Reputation: 35
I'm trying to add a new element to a table of a database but I'm keeping getting this error. My database is this:
class User(UserMixin, db.Model):
__tablename__ = "users"
id = db.Column(db.Integer, primary_key=True)
email = db.Column(db.String(100), unique=True)
password = db.Column(db.String(100))
name = db.Column(db.String(100))
posts = relationship("BlogPost", back_populates="author")
class BlogPost(db.Model):
__tablename__ = "blog_posts"
id = db.Column(db.Integer, primary_key=True)
# Create Foreign Key, "users.id" the users refers to the tablename of User.
author_id = db.Column(db.Integer, db.ForeignKey("users.id"))
# Create reference to the User object, the "posts" refers to the posts property in the User class.
author = relationship("User", back_populates="posts")
title = db.Column(db.String(250), unique=True, nullable=False)
subtitle = db.Column(db.String(250), nullable=False)
date = db.Column(db.String(250), nullable=False)

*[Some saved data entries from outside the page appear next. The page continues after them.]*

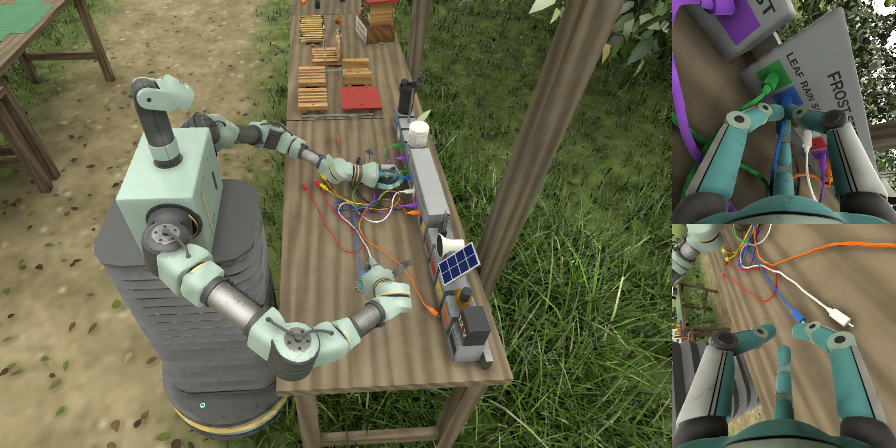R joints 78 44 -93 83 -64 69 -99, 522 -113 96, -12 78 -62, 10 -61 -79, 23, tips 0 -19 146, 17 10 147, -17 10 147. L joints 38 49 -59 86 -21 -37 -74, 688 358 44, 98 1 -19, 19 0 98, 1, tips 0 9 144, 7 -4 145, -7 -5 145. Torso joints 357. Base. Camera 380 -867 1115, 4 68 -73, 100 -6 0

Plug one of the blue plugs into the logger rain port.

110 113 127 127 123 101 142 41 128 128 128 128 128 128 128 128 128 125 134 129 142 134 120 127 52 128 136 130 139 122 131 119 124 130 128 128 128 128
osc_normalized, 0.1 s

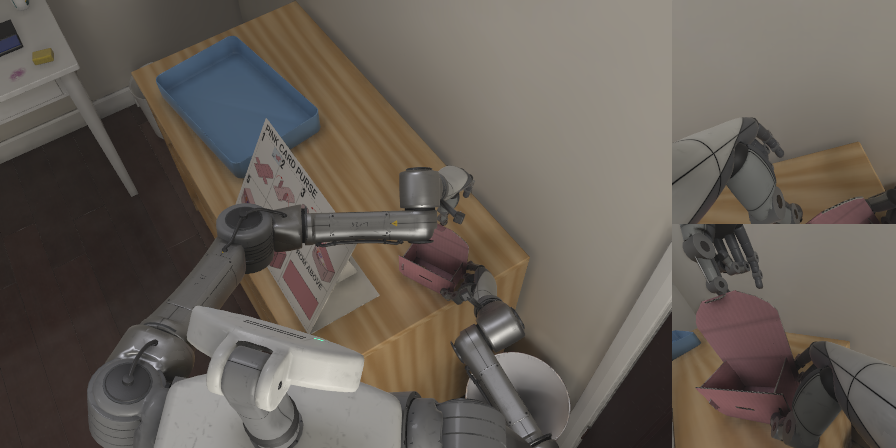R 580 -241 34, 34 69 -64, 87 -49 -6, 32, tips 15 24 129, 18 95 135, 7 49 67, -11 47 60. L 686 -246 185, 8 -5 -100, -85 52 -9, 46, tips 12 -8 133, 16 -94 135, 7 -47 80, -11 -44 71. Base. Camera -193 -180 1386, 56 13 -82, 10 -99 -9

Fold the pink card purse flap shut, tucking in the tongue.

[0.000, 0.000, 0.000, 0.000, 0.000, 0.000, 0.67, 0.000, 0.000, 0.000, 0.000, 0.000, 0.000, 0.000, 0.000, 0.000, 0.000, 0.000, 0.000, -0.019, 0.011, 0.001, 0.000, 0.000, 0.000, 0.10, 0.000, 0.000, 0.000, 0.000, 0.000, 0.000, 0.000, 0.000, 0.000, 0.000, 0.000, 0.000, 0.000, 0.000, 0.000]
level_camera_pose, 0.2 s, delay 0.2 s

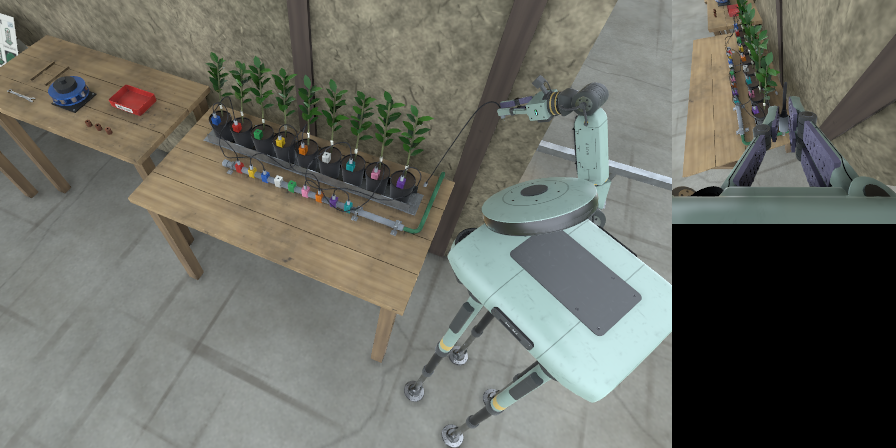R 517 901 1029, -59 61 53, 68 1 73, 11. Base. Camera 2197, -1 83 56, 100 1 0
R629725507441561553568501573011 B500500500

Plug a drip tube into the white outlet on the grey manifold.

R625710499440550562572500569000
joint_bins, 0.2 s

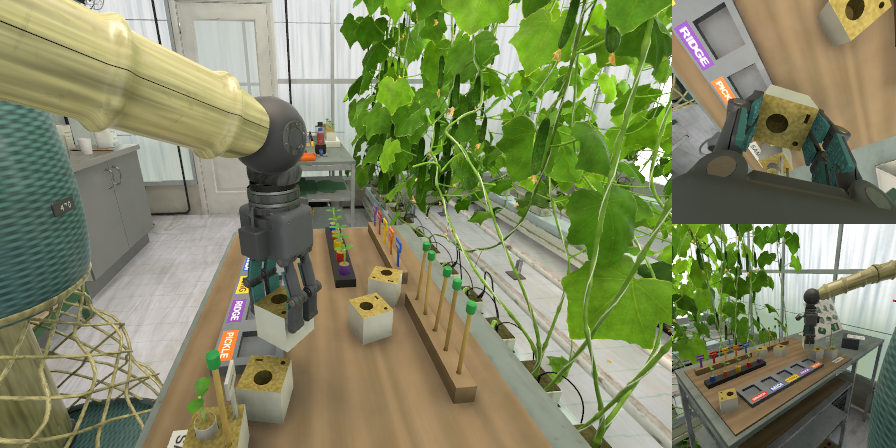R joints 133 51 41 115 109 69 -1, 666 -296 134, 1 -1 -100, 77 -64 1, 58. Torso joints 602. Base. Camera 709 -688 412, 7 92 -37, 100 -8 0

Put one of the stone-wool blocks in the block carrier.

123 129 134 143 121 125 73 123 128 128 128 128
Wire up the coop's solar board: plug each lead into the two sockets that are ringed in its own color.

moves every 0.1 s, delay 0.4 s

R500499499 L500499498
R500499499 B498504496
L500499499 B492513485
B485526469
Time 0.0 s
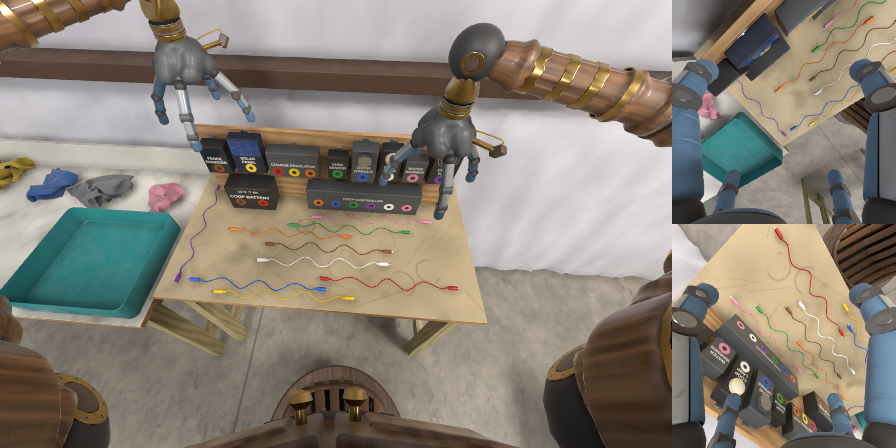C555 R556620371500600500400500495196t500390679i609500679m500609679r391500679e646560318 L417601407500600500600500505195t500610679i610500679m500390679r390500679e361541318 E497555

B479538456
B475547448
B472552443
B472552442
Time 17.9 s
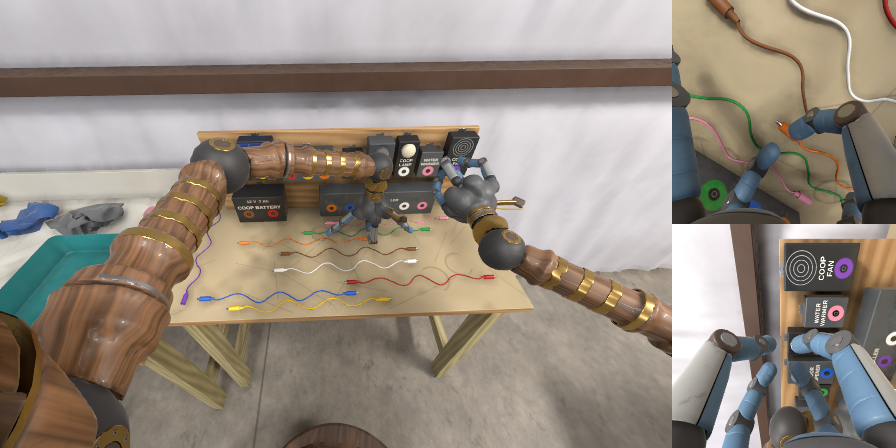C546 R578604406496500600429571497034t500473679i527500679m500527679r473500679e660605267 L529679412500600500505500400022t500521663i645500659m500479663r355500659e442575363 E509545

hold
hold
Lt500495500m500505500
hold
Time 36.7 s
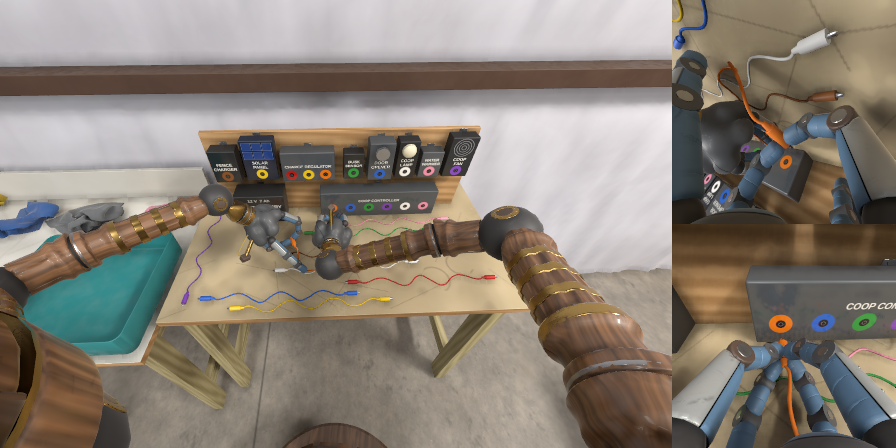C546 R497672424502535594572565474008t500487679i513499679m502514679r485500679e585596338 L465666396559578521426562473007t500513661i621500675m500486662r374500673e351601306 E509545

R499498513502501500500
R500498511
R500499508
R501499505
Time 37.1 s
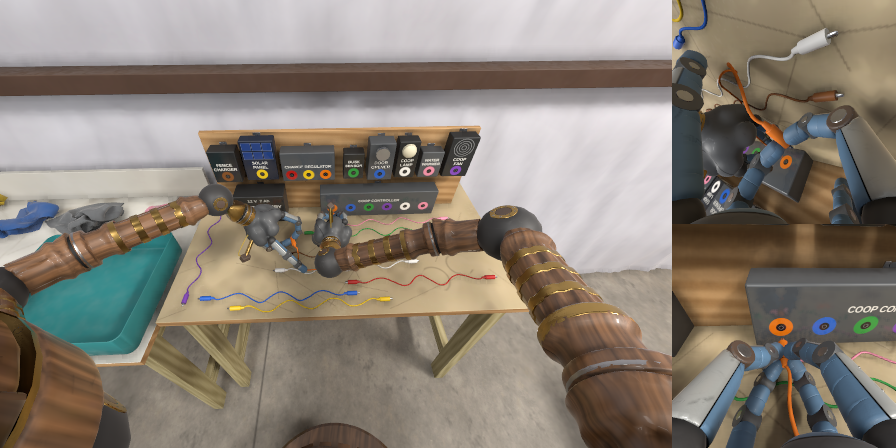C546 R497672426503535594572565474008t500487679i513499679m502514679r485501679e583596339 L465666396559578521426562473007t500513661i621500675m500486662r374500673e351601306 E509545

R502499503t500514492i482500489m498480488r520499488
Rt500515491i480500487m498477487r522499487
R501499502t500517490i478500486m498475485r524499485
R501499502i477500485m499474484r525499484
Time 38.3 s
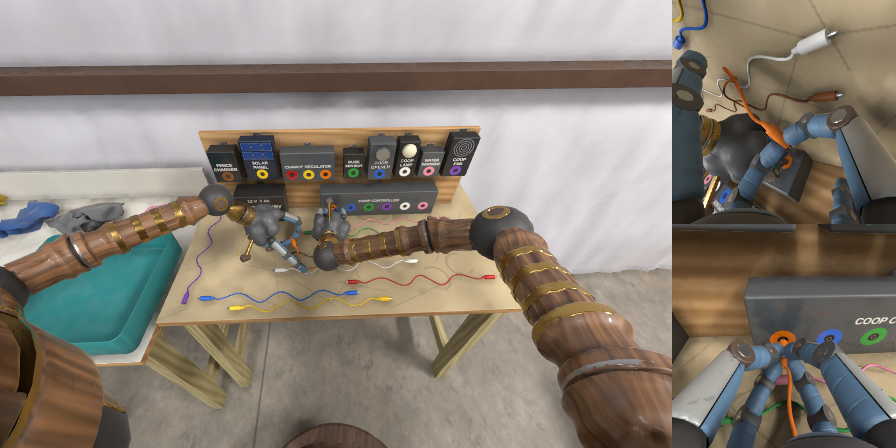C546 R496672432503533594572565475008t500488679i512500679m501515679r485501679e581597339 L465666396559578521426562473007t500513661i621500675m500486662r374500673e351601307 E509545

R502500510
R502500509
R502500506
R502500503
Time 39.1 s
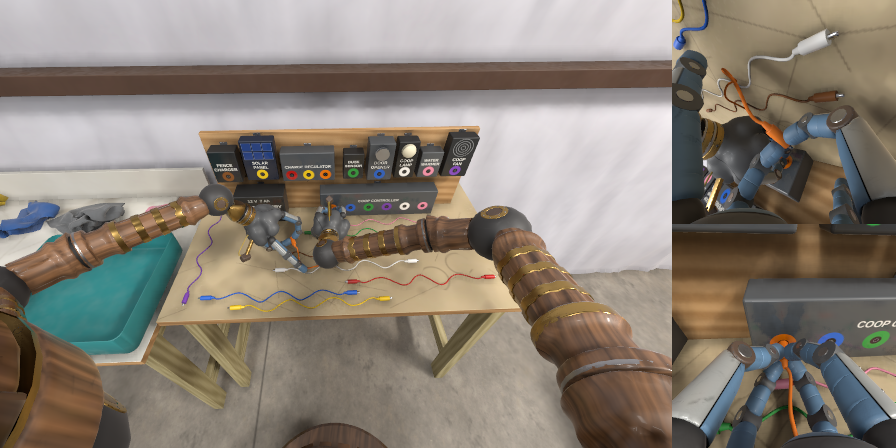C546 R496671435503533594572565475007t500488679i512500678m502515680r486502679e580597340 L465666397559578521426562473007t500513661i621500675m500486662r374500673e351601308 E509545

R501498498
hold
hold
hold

body = db.Column(db.Text, nullable=False)
img_url = db.Column(db.String(250), nullable=False)
and the function I'm using to create a new blog post is this:
form = CreatePostForm()
if form.validate_on_submit():
new_post = BlogPost(
title=form.title.data,
subtitle=form.subtitle.data,
body=form.body.data,
img_url=form.img_url.data,
author=current_user.name,
author_id=current_user.id,
date=date.today().strftime("%B %d, %Y")
)
db.session.add(new_post)
db.session.commit()
return redirect(url_for("get_all_posts"))
return render_template("make-post.html", form=form)
I specify that before linking the two tables, the code was working just fine. The problem occured when I created a relationship among the two tables.
Thanks for your kind help in advance!
Upvotes: 0
Views: 1095
Reputation: 8562
The relational database uses the foreign key to reference related records. This always refers to the unique primary key of another table. So you define a link in which you define a column foreign key, which points to the primary key of another table. This means that the referenced data record can be queried with an SQL JOIN statement.
You can also define a relationship in SQLAlchemy. This automatically loads the columns of the referenced dataset and creates an instance of an object of the respective model class. You can request one or more objects directly from the model, depending on the relationship (ONE <-> ONE, ONE <-> MANY, MANY <-> ONE, MANY <-> MANY). This is the virtual relationship. It is only there to do the class mapping and is optional and not a property of the database.
When creating an object using SQLAlchemy, as you did in your route, you can either set the referencing id (foreign key; author_id), or you pass over the entire referenced object (author / current_user). If you use the first variant, you set the foreign key directly. If the second solution is chosen, the primary key (id) column is automatically assigned to the column that is defined as the foreign key (author_id) in the background.
The actual relationship is defined by the link between the foreign key and the primary key. This is a property of the database. The lookup of the objects is defined by the SQLAlchemy relationship and reflects part of the ORM (Object Relational Mapping). It is a property of SQLAlchemy.
Your mistake was that you passed a string to the constructor instead of an object from your model class. So the mapping could not work.